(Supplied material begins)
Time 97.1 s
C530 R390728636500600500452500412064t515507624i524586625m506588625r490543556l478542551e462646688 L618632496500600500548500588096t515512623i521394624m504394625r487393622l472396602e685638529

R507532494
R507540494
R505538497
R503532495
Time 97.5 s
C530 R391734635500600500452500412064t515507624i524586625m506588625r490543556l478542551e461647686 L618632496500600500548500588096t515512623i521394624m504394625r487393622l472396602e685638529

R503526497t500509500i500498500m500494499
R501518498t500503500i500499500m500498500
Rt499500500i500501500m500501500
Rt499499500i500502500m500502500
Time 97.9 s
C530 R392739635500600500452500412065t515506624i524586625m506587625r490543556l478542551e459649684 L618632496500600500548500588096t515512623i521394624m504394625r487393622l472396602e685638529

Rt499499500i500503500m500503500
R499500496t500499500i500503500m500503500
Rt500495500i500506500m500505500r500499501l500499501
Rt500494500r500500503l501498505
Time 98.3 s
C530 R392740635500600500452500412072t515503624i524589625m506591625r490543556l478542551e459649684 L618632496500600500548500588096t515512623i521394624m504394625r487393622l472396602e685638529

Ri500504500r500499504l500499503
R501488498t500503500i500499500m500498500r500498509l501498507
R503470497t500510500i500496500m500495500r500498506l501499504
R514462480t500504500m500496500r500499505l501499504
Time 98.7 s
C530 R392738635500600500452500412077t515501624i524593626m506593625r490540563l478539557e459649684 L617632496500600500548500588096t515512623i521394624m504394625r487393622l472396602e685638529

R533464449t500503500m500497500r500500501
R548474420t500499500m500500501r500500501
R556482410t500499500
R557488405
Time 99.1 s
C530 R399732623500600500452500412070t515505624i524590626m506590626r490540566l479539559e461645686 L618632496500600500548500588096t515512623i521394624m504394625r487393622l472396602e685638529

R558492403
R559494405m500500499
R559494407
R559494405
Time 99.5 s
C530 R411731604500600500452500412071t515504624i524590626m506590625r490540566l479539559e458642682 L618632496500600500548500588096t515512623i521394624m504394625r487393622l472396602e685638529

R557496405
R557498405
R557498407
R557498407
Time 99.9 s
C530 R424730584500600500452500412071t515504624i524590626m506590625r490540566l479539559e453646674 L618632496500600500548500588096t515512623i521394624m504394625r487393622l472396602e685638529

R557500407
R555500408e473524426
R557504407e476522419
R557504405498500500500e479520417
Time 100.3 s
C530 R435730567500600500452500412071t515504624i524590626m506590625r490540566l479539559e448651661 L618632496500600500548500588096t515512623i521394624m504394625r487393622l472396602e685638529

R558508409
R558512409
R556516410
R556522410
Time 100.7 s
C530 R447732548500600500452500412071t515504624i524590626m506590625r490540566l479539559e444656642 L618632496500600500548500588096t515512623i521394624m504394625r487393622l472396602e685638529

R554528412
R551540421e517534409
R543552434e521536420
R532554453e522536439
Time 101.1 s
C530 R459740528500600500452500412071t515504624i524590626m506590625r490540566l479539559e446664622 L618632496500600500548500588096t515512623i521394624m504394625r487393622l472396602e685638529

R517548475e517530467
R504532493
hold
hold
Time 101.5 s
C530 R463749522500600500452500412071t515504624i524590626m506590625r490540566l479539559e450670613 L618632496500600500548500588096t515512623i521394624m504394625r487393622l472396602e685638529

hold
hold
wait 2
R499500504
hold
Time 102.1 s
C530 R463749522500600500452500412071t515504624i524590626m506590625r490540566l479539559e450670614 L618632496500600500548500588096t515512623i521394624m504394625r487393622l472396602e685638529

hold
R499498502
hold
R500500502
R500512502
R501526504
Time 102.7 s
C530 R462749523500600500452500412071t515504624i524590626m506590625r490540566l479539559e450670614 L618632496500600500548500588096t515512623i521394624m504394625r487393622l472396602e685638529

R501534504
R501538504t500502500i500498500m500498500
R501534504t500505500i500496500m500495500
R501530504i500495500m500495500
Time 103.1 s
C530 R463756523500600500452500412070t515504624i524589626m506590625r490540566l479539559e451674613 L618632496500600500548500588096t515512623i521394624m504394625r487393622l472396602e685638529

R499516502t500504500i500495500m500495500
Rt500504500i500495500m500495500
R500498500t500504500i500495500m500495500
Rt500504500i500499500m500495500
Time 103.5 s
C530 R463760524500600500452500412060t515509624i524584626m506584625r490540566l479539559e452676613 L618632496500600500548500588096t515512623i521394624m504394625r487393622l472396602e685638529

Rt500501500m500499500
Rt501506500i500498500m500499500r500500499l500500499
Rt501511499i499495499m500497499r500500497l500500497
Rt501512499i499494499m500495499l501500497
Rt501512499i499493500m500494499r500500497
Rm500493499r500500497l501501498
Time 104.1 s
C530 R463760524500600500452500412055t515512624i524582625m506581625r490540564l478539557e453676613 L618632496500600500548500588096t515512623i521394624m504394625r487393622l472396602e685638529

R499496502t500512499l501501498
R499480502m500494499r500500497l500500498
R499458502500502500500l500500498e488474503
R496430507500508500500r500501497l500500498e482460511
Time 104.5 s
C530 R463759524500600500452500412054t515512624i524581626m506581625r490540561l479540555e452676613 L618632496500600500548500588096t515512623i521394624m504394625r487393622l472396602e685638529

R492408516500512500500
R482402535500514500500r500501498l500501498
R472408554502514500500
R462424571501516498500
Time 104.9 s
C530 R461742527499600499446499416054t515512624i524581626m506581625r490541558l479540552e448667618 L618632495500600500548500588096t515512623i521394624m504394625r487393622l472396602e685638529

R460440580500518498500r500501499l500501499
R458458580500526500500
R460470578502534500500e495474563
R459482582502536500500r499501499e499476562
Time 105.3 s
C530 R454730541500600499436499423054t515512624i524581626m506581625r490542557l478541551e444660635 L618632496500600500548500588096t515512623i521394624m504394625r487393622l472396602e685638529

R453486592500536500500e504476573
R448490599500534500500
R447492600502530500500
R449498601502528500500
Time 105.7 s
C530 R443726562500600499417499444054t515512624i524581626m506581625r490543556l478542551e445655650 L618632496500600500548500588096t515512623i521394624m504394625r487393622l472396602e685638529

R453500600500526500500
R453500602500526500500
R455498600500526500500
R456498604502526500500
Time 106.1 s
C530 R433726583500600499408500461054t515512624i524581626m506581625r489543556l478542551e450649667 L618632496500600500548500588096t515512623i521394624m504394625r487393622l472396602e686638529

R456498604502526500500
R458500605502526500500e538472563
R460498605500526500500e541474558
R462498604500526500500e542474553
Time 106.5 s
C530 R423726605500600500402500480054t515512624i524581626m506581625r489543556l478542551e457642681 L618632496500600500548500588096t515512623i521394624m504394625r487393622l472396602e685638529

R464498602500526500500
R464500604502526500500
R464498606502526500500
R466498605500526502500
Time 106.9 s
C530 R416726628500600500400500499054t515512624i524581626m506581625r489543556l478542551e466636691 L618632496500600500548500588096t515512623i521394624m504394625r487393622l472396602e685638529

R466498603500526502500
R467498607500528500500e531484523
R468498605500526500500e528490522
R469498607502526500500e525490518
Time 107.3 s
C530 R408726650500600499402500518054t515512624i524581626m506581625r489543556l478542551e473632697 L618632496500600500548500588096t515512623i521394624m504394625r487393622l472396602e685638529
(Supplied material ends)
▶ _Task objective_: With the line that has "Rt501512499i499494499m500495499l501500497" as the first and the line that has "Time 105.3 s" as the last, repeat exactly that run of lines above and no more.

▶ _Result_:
Rt501512499i499494499m500495499l501500497
Rt501512499i499493500m500494499r500500497
Rm500493499r500500497l501501498
Time 104.1 s
C530 R463760524500600500452500412055t515512624i524582625m506581625r490540564l478539557e453676613 L618632496500600500548500588096t515512623i521394624m504394625r487393622l472396602e685638529

R499496502t500512499l501501498
R499480502m500494499r500500497l500500498
R499458502500502500500l500500498e488474503
R496430507500508500500r500501497l500500498e482460511
Time 104.5 s
C530 R463759524500600500452500412054t515512624i524581626m506581625r490540561l479540555e452676613 L618632496500600500548500588096t515512623i521394624m504394625r487393622l472396602e685638529

R492408516500512500500
R482402535500514500500r500501498l500501498
R472408554502514500500
R462424571501516498500
Time 104.9 s
C530 R461742527499600499446499416054t515512624i524581626m506581625r490541558l479540552e448667618 L618632495500600500548500588096t515512623i521394624m504394625r487393622l472396602e685638529

R460440580500518498500r500501499l500501499
R458458580500526500500
R460470578502534500500e495474563
R459482582502536500500r499501499e499476562
Time 105.3 s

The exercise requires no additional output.